Image OCR¶
Table of Contents¶
Release Notes¶
Version |
Date |
Notes |
---|---|---|
1.0.0 |
07/2022 |
Initial Release |
Overview¶
IBM SOAR app for text recognition in images
An App that introduces OCR (Optical Character Recognition) functionality to SOAR, which can parse text from images. Uses Tesseract OCR, an open-source package with python bindings, to parse an image and return each line with an attached confidence metric.
Key Features¶
Parse a picture and return lines with associated average confidence, allowing for automated reading of screenshots and other images
Accepts different languages and can filter based on a minimum confidence score per line
Can parse images from artifacts and attachments (see rules and workflows) or directly using a Base64 string
Requirements¶
This app supports the IBM Security QRadar SOAR Platform and the IBM Security QRadar SOAR for IBM Cloud Pak for Security. This app uses a custom build process on the backend which compiles tesseract and dependant libraries from source; this may lead to longer than average installation. Please keep in mind that this app relies on Tesseract 5.0.1, which is popular open-source OCR. Any limitations found in Tesseract 5.0.1 will similary be present in this app e.g. rotated text cannot be detected if it is shorter than 70 characters.

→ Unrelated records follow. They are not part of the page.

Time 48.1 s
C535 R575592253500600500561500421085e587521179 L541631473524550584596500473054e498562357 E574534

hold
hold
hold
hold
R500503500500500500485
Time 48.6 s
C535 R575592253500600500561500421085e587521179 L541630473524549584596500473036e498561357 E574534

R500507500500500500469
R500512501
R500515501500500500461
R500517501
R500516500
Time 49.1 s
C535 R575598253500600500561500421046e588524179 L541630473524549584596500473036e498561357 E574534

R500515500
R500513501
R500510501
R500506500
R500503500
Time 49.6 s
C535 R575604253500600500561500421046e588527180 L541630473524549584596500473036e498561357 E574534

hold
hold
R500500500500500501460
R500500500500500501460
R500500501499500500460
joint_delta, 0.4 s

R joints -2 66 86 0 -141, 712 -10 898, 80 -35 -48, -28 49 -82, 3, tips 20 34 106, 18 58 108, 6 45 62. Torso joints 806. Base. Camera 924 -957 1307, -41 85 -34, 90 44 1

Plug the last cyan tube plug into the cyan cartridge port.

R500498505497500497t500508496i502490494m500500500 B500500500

Integration Server Installation¶
If you are running your own integration server (as opposed to using AppHost), you will need to install Tesseract OCR in your environment. Luckily, Tesseract is popular enough that, more often than not, there are pre-compiled binaries. The pre-compiled packages often come with language packages, but not always. Please see instructions below for installing on your OS, as well as how to add more langauges.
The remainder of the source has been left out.